A good rundown on the various sql joins:
https://stackoverflow.com/questions/38549/what-is-the-difference-between-inner-join-and-outer-join
Reply | Threaded
Open this post in threaded view
|

Re: parent/child rows in solr

John Smith-5
In reply to this post by Walter Underwood
On Tue, Sep 11, 2018 at 11:05 PM Walter Underwood <[hidden email]>
wrote:

> Have you tried modeling it with multivalued fields?
>
>
That's an interesting idea, but I don't think that would work. We would
lose the concept of "rows". So let's say child1 has col "a" and col "b",
both are turned into multi-value fields in the solr index. Normally in sql
we can query for a specific value in col "a", and then see what the
associated value in col "b" would be, but we can't do that if we stuff the
col values in multi-value; we can no longer see which value from col "a"
corresponds to which value in col "b". I'm probably explaining that poorly,
but I just don't see how that would work.
Reply | Threaded
Open this post in threaded view
|

Re: parent/child rows in solr

Rahul Singh-3
What’s your SLA? It seems that you have two problems - finding correlated information that’s in a hierarchy and potentially displaying it.

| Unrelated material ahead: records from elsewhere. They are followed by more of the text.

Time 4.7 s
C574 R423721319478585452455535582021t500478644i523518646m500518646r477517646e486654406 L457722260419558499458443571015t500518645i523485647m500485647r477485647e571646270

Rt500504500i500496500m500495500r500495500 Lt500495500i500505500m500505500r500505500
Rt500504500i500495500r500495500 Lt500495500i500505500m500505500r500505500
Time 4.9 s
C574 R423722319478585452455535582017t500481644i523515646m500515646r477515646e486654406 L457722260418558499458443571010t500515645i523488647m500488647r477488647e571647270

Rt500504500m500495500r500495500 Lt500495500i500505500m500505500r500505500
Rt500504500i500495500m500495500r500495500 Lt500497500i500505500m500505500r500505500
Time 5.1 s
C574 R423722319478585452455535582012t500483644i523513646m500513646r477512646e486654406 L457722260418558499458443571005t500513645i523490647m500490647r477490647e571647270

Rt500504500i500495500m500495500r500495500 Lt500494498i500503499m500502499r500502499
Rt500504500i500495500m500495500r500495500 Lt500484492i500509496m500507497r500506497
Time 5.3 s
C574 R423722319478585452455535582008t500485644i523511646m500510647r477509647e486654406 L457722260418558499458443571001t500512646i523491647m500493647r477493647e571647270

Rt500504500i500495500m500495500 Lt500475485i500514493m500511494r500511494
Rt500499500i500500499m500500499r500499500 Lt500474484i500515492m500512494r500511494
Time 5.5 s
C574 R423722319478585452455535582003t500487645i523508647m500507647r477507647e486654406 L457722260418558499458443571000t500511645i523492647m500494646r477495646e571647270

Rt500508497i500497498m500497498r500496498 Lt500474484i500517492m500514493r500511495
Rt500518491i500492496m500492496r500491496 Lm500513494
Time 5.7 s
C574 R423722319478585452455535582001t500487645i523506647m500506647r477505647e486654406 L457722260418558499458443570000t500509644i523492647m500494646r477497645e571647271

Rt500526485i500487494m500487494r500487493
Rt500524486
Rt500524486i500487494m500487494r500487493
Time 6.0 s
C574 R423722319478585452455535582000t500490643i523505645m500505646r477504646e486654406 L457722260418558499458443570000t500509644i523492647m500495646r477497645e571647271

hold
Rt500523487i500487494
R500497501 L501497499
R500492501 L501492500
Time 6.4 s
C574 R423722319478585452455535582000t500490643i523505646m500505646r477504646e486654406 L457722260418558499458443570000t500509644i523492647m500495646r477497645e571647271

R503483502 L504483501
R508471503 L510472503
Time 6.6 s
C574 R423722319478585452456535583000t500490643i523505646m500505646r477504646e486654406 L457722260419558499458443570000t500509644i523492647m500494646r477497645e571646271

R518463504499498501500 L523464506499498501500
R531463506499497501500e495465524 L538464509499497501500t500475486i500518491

I feel your desire to conflate the two is forcing you down a specific path. Often times in complex scenarios I’ve found that an index like Solr is better for the search and not necessarily the storage or display.

The question I have is : what’s your application workflow? Who is querying this data? How are they expecting to see it? How fast do they need that data?

I understand what you’ve described (which seems to be a non functional requirement ) of what you want to do but in order to help it would be helpful for me at least to know how the data is ingested,
Enhanced, and retrieved.

In terms of data volume, you may consider indexing all data , but not storing all of it. This makes sure you aren’t duplicating data that isn’t an awful waste of space.

Rahul Singh
Chief Executive Officer
m 202.905.2818

Anant Corporation
1010 Wisconsin Ave NW, Suite 250
Washington, D.C. 20007

We build and manage digital business technology platforms.
On Sep 11, 2018, 11:23 PM -0400, John Smith <[hidden email]>, wrote:

> On Tue, Sep 11, 2018 at 11:05 PM Walter Underwood <[hidden email]>
> wrote:
>
> > Have you tried modeling it with multivalued fields?
> >
> >
> That's an interesting idea, but I don't think that would work. We would
> lose the concept of "rows". So let's say child1 has col "a" and col "b",
> both are turned into multi-value fields in the solr index. Normally in sql
> we can query for a specific value in col "a", and then see what the
> associated value in col "b" would be, but we can't do that if we stuff the
> col values in multi-value; we can no longer see which value from col "a"
> corresponds to which value in col "b". I'm probably explaining that poorly,
> but I just don't see how that would work.